In California, I have to side with the first lender. Because it makes the most sense for the first lender to be reluctant, and I’ll tell you why in a minute. But first, let’s look at the second lender. The second lender is in a position of jack squat. The second lender, especially if it’s a purchase money loan, will get wiped out in a foreclosure and end up with nothing. It is in no position to negotiate. The only position it has is to disqualify the short sale and stop the short sale from going through, but that’s like cutting off your nose to spit your face. It’s just plain stupid. The second lender stands to receive funds, generously donated, I should point out, by the first lender. Otherwise, it would get nothing.
The first lender gives up certain rights upon short sale approval that the second lender does not. Those rights involve dual tracking. It’s the only part of the so-called dual tracking law that affects a short sale, unless you want to wait until 2018 when the law really takes affect.
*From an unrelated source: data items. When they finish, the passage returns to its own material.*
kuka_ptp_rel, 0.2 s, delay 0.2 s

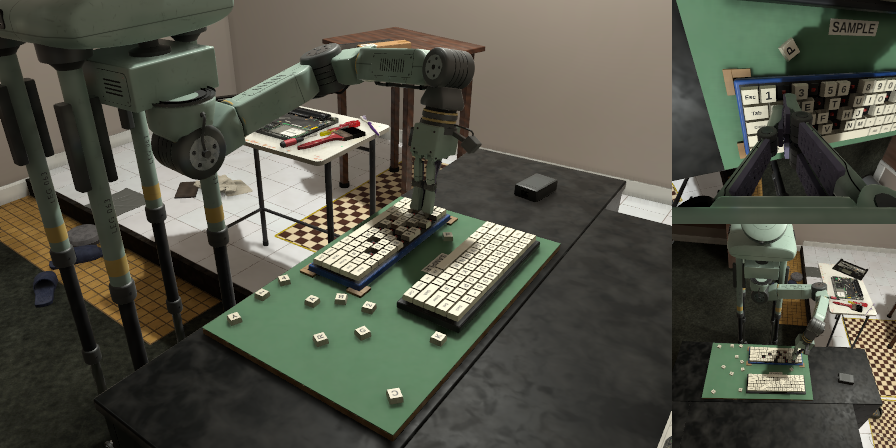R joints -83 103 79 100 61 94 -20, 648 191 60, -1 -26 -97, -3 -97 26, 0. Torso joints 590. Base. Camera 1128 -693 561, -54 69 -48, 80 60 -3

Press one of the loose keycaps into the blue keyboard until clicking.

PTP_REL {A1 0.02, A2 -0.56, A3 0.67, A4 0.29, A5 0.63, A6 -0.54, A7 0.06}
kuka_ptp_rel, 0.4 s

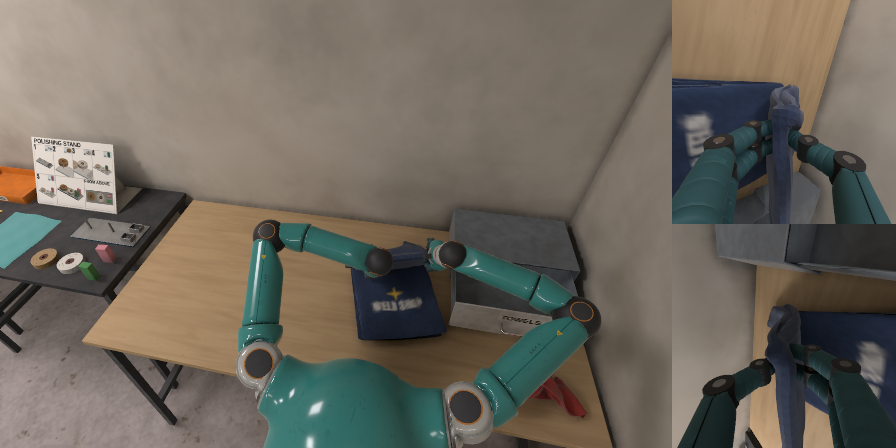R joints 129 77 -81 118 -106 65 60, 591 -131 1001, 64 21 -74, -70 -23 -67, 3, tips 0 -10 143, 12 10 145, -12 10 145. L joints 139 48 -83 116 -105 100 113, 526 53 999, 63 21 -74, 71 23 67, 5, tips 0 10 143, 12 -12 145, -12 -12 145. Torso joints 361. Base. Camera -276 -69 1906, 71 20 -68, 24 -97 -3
It says that when a lender issues a short sale approval letter, the lender must stop all foreclosure action and the lender can’t move forward on a Notice of Default or even file a Notice of Default. So, give the first lender a break. Issue the approval letter.
Sometimes, the only thing you can do if the banks won’t see reason is to hope the second lender elects to sell the note to somebody else so you can start over with a new lender. In fact, maybe you want to give them a list of lenders who buy these pretty much worthless scraps of paper — these no-equity seconds? Of course, this is presuming the second lender didn’t buy MI, which is another story for another day.